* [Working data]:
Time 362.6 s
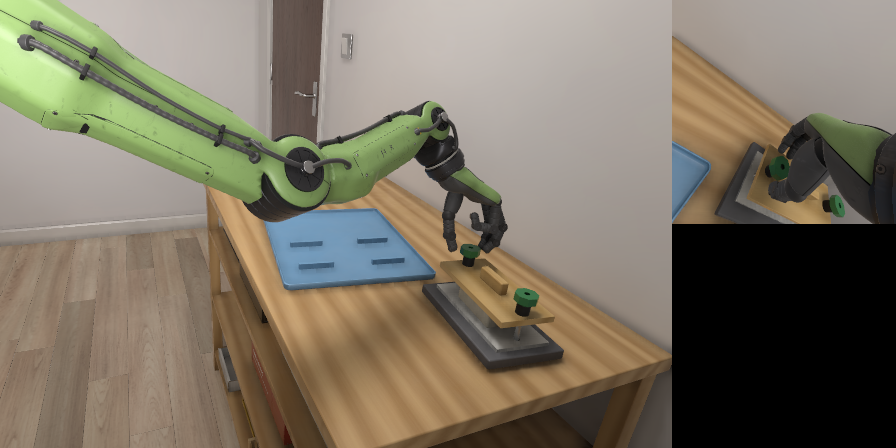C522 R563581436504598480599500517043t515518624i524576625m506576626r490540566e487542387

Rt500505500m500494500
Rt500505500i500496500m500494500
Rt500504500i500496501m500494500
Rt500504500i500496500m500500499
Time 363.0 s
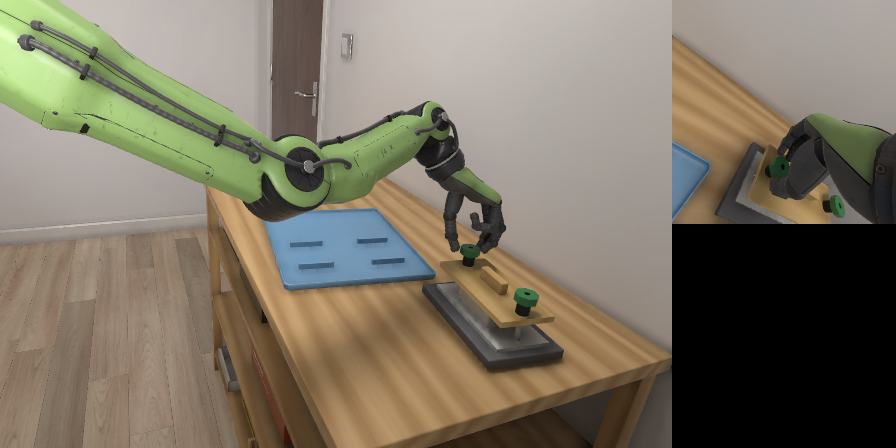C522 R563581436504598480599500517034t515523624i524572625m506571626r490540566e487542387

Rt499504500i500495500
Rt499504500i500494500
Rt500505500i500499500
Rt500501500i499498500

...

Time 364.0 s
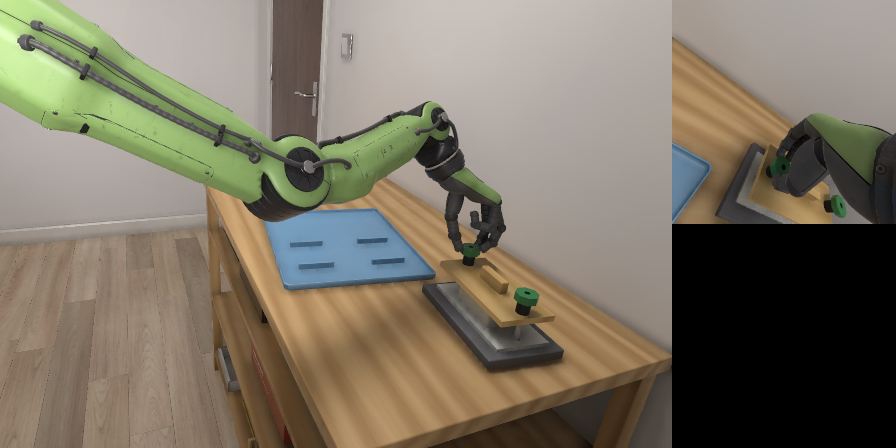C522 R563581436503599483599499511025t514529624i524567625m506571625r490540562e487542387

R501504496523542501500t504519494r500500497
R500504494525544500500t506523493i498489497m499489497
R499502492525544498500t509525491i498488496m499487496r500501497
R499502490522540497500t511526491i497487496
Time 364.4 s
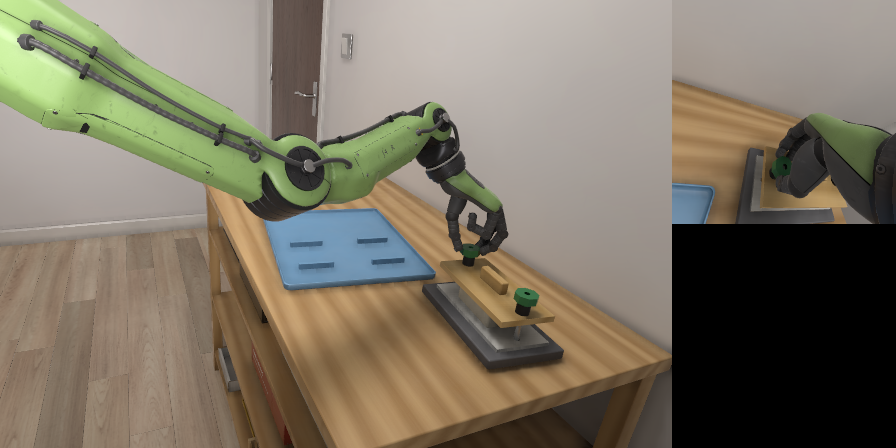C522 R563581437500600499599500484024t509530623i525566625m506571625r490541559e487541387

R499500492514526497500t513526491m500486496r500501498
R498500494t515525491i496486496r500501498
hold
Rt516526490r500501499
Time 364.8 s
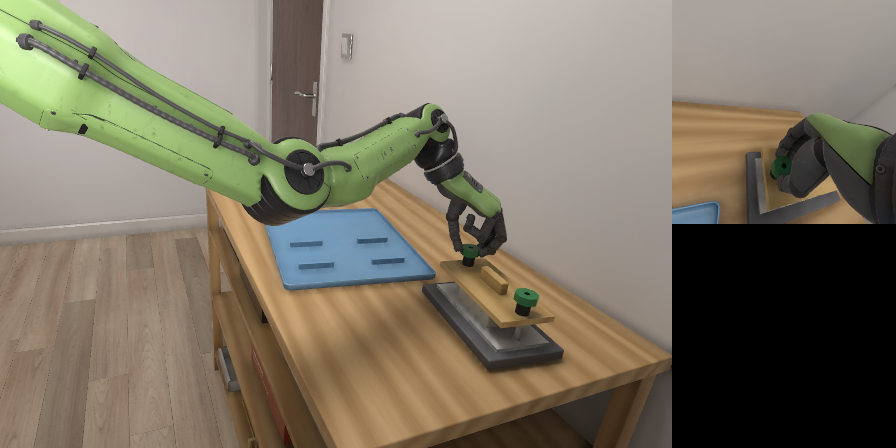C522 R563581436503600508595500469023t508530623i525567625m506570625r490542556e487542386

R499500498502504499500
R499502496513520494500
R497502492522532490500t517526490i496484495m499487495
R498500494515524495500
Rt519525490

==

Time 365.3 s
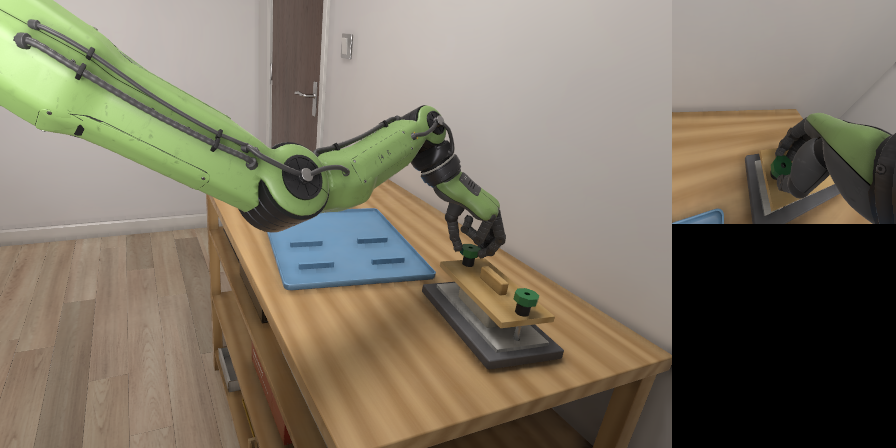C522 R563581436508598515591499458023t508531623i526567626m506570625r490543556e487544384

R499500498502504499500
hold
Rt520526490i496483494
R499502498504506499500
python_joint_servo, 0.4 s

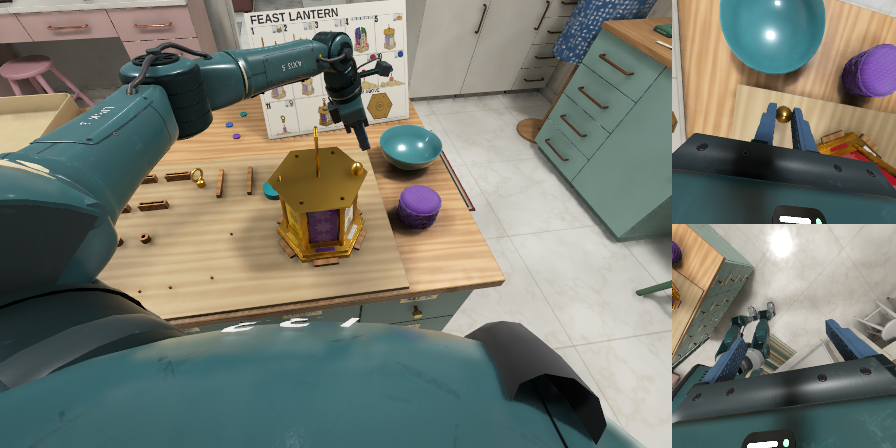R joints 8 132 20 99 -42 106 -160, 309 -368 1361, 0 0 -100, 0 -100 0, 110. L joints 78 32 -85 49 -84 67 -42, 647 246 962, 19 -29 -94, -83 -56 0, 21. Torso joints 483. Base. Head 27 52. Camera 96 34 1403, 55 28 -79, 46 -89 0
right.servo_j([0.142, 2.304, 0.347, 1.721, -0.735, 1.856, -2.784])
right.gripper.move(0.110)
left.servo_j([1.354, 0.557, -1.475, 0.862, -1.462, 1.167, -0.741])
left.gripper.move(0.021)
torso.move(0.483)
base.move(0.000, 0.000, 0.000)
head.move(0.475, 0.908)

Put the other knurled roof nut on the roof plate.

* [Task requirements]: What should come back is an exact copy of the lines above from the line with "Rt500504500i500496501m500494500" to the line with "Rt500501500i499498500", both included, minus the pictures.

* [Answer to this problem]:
Rt500504500i500496501m500494500
Rt500504500i500496500m500500499
Time 363.0 s
C522 R563581436504598480599500517034t515523624i524572625m506571626r490540566e487542387

Rt499504500i500495500
Rt499504500i500494500
Rt500505500i500499500
Rt500501500i499498500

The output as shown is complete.